Potentially, these additives offer a variety of benefits. They can reduce the application of hazardous materials as coating additives, be applied in waterborne coatings, be used with a wide variety of coating resins, and be applied in standard coating manufacturing techniques.

Intercoat Adhesion Promoters

In the many decorative and performance applications of coatings, a single applied film is many times not sufficient to meet the coating performance requirements. Thus, it is common to apply several different layered films to provide a specific function to the overall coating performance.

As an example, in typical coating applications, primers are often used for substrate adhesion and corrosion protection. In addition, primer surface coatings are used to provide a smooth surface for subsequently applied topcoats. Basecoats and clearcoats are also used to provide a decorative appearance, UV protection and surface gloss properties.

The overall performance of the coating system requires that each layer must have a strong adhesion to the other. Especially in high humidity or after water immersion, individual layers will lose adhesion, leading to film layer de-bonding and peeling. This problem can be controlled using intercoat adhesion promoters.
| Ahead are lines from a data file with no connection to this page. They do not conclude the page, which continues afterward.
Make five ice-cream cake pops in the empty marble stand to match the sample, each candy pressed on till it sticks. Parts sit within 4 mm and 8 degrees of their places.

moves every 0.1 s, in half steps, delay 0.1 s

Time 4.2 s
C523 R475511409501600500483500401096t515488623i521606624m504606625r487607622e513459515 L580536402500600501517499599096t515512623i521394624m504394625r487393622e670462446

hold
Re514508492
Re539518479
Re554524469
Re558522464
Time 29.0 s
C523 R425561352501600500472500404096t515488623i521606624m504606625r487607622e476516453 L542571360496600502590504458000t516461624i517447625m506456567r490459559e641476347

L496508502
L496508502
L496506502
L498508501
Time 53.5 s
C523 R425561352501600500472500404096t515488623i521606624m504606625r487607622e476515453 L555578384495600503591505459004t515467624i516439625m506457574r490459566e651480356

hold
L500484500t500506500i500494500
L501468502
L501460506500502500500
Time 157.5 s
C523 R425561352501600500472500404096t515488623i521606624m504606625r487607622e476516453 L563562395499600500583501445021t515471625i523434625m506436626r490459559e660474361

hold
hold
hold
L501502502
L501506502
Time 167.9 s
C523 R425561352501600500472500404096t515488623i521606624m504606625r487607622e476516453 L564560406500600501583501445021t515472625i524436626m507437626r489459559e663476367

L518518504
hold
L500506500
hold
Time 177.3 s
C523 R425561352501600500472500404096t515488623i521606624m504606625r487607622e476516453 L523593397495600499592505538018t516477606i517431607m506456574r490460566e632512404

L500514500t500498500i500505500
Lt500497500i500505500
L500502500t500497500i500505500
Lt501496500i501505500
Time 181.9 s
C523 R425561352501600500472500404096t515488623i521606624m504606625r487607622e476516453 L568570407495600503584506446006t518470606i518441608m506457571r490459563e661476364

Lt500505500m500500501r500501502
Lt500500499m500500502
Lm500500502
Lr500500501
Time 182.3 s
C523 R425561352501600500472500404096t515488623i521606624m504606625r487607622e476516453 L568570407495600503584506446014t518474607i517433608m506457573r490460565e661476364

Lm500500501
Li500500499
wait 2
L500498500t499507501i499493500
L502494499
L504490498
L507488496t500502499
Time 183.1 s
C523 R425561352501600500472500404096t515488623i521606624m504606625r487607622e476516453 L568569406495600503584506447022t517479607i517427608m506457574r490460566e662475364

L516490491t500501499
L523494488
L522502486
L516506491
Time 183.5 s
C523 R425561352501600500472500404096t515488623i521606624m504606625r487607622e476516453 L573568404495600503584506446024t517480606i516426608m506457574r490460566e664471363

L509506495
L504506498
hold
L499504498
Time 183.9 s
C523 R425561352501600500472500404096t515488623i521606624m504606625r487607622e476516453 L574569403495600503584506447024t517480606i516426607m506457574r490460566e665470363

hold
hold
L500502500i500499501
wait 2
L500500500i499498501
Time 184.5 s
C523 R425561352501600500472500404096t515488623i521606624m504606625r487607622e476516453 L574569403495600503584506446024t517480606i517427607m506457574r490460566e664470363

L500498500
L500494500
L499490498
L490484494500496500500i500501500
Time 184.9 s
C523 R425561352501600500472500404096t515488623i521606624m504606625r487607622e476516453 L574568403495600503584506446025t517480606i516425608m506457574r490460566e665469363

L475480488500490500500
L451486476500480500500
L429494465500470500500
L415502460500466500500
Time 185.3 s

Typical adhesion promoter additives include metal chelate or complexes, multifunctional oligomeric organic derivatives, and siloxane derivatives. Their application either directly onto a substrate before coating or integration into the applied coating formulation can be effective ways to improve film intercoat adhesion.

Additives Stabilize Dispersed Pigment Particles

What are the differences between a dispersing additive and a grinding resin?

Dispersing additives and grinding resins aid in the stabilization of dispersed pigment particles during the milling stage of formulation. Both dispersing additives and grinding resins function by binding to the surface of the pigment, altering the surface of the particles to induce repulsive forces between the pigment particles. In the case of a dispersing additive, the repulsive forces are characteristically electrostatic and/or steric in nature. Grinding resins rely primarily upon steric forces to separate the particles.

Both technologies are effective in producing high primary particle concentrations in the mill grind, and then stabilizing the dispersion in the final paint formulation. Generally, dispersing additives are more efficient than grinding resins in dispersing pigments to a high primary particle concentration due to the greater specific smaller molecule binding per pigment particle. These additives typically disperse a higher pigment loading at a significantly lower concentration of a grinding resin.